The office of Minister Stuart Robert confirmed shortly after it was still working with Apple and Google. However, it has concerns about information being withheld from health authorities by Google and Apple.

“Public health officials won’t have access to [contact tracing] information, which will reside with Google and Apple. This is high risk. People may ignore the information and that will lead to the further spread of the virus. Alerts may also create confusion and panic within the community without the appropriate support and guidance currently provided by public health officials,” a spokesperson for Robert told Gizmodo Australia.

“This would also make it difficult for the health officials to follow cases and contain outbreaks.”

Google and Apple stated in May that its Exposure Notification system was privacy and user-focused.

The app needs to offer automatic alerts, researchers say

A University of Queensland working paper also slammed the very foundation of the app, which it did not consider as a ‘true’ digital contact tracing app. The paper’s lead author Professor Rhema Vaithianathan told Gizmodo Australia it needed to have automatic notifications, otherwise even a 100 per cent uptake wouldn’t fix its problem.

“True digital contact tracing has the ability of the app itself to notify you if you have been with someone while they were infectious,” Professor Vaithianathan said. She explained that it’s what European authorities were looking to preferring technology that offered instantaneous, automatic cascading notifications to contacts. Something COVIDSafe doesn’t do.

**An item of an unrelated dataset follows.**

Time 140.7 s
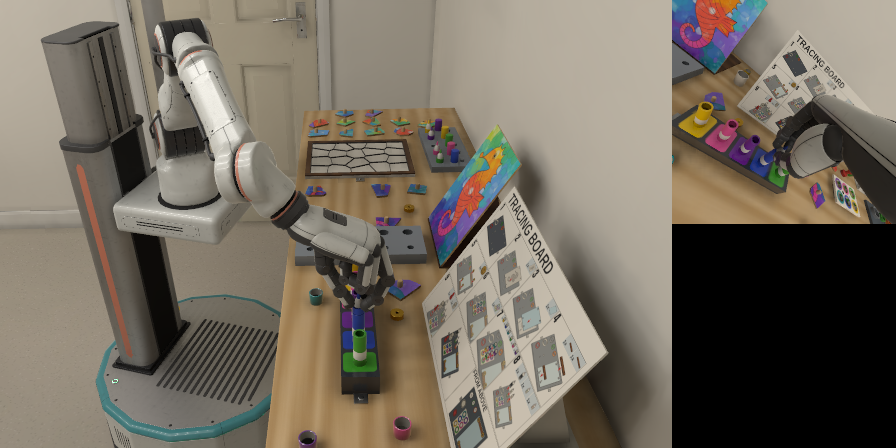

“The worry I have, in Australia, is that that feature is not available so all these people have been downloading that federal app, thinking that somehow they’ll be notified if they’ve been in contact [with someone infectious],” Professor Vaithianathan said.

“They’ll be notified but it will be by a manual tracer exactly like you would be notified if you didn’t have an app.”

These issues are enough to make anyone question how useful the app has been. And without being supplied the usage numbers by Australia’s health authorities, it’s difficult to determine whether COVIDSafe is the fix it is promised to be. Considering how often the government has publicly cited the download numbers, it’s difficult to believe it has any other positive figures to point to.